Condução da política monetária deve ser feita com cuidado, para não causar um grande tumulto no mercado financeiro, afetando negativamente a atividade
No debate sobre política econômica, com frequência, é tentador fazer analogias com a economia doméstica. E, de fato, há alguns princípios desejáveis desta, como o zelo com o gasto ou o combate ao desperdício, que é importante que sejam transportados para a alçada macroeconômica por parte dos governantes. Da mesma forma, não há melhor forma de explicar para a opinião pública a necessidade de combater o déficit público do que fazer a analogia com a situação de uma família que, por alguma razão, sofreu uma perda de renda e precisa “ajustar o cinto” para se adequar à nova situação.
A analogia entre a política fiscal e a economia doméstica, porém, tem algumas limitações, pelo fato de a política fiscal estar associada a dimensões que não necessariamente “encaixam” nos cânones do raciocínio associado à comparação entre as receitas e os gastos de uma família.
Um tema que sempre se presta a muitos equívocos no debate público sobre política econômica é o da taxa de juros e seus efeitos sobre o resultado fiscal. Para entender melhor o ponto, faço aqui uma breve digressão para o leitor não especializado, de modo a entender melhor o contexto da discussão sobre o tópico. A dívida pública resulta da dinâmica da acumulação de déficits ao longo de períodos sucessivos. Em linguagem simples, podemos dizer que “a dívida de hoje é a dívida de ontem mais o déficit de hoje”, onde a medida de tempo mais adequada não é o dia, e sim o ano.

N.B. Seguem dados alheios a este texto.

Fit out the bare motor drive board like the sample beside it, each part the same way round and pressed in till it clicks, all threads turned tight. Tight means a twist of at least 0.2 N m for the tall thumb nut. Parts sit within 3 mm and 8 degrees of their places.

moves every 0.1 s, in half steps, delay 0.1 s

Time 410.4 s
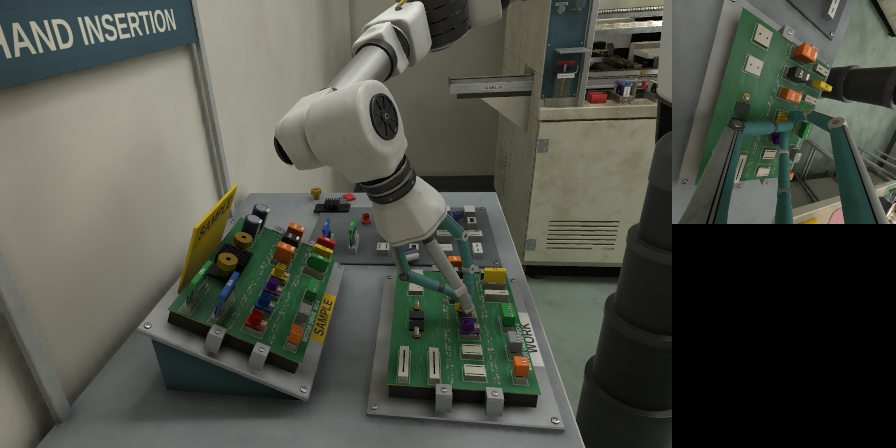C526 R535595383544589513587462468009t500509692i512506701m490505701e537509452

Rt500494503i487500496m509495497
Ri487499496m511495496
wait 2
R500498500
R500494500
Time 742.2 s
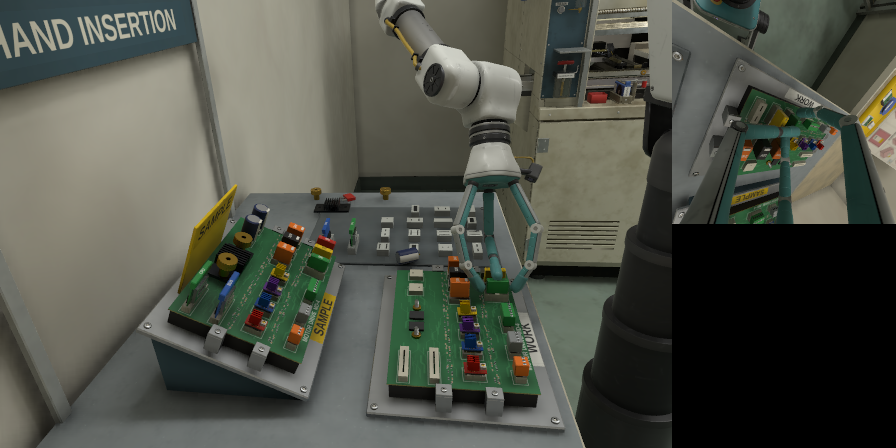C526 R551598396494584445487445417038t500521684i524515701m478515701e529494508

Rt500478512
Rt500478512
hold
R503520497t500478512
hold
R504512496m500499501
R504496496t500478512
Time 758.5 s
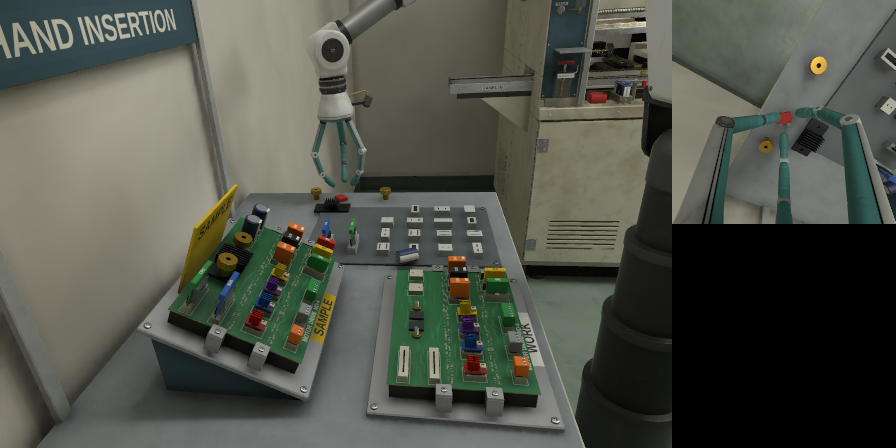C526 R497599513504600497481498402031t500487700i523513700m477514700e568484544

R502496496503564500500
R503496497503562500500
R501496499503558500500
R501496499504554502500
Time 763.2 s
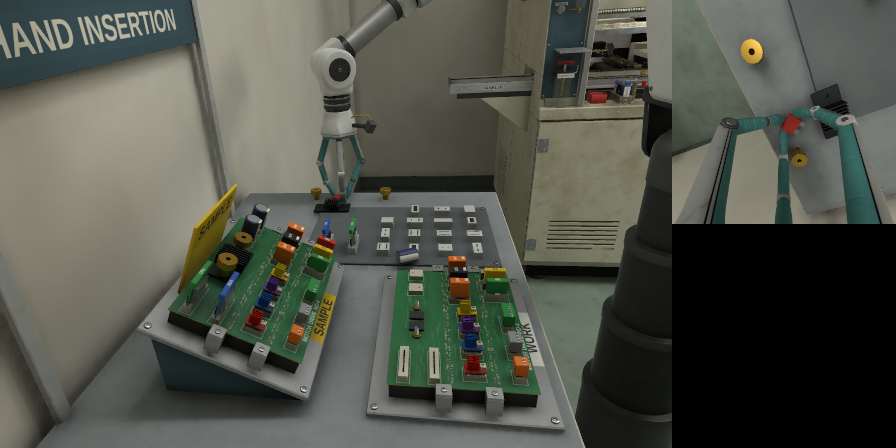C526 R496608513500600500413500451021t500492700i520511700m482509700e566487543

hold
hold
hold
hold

O déficit público, por sua vez, tem dois grandes componentes: a conta de juros e o chamado “resultado primário”, que nada mais é do que a diferença entre a receita e a despesa, excluindo os juros desta última. Se um país tem, por exemplo, um “superávit primário” de 100 unidades e uma despesa de juros de 150, o déficit público será de 50. Já se o resultado primário, ao invés de ser superavitário, for deficitário (despesas maiores do que as receitas) no mesmo valor de 100, então o déficit passará a ser de 250, ou seja, igual à conta de juros mais o “buraco” do desequilíbrio entre receita e despesas primárias.
Nesse debate, há dois tipos de equívocos em que costumam incorrer muitas pessoas quando opinam sobre o assunto. O primeiro, quando os juros são pressionados no sentido de aumentar, é deixar de levar em consideração os efeitos das medidas sugeridas. O leitor, certamente, já deve ter lido declarações de alguém dizendo que “os juros precisam cair, porque é um absurdo gastar tantos bilhões com juros” ou, alternativamente, que “se não fosse pela despesa de juros, não haveria déficit”. Embora tais frases sempre tenham eco junto a parcelas da opinião pública, porém, elas envolvem uma grande dose de ingenuidade, já que não é assim que o mundo funciona na vida real: se os juros caem de forma artificial, isso provavelmente terá efeito nos mercados, por exemplo, produzindo uma maior demanda com efeito sobre a inflação ou impulsionando a demanda por dólares ou ativos reais. Portanto, a condução da política monetária deve ser feita com cuidado, para não causar um grande tumulto no mercado financeiro, afetando negativamente a atividade. Quanto à consideração de que “se não fosse pela despesa de juros, não haveria déficit”, é equivalente a que um inquilino conclua que “se não fosse pelo aluguel, não precisaria pegar um empréstimo no banco para poder chegar no final do mês”, sonhando em dar “calote” no aluguel. Resta saber o que o proprietário pensaria disso….
Já quando os juros estão em queda, o segundo equívoco — e este é o ponto mais importante do artigo, nas circunstâncias atuais — é supor que “como a despesa de juros irá cair, podemos utilizar esses recursos para outros fins”. No caso brasileiro, seria um erro dramático. No triênio 2008/2010, quando a macroeconomia não tinha sido desorganizada, a despesa de juros era de 5% do PIB. Em 2012, diminuiu artificialmente para 4% do PIB e, na média de 2015/2016, alcançou mais de 7% do PIB. O problema é que nesse mesmo biênio o déficit primário foi de 2% do PIB, gerando um déficit de mais de 9% do PIB. Como este tem que retornar ao patamar saudável de 3% do PIB, a conclusão é que a queda dos juros não poderá redundar em mais gasto, pois nesse caso o déficit continuará sendo astronômico.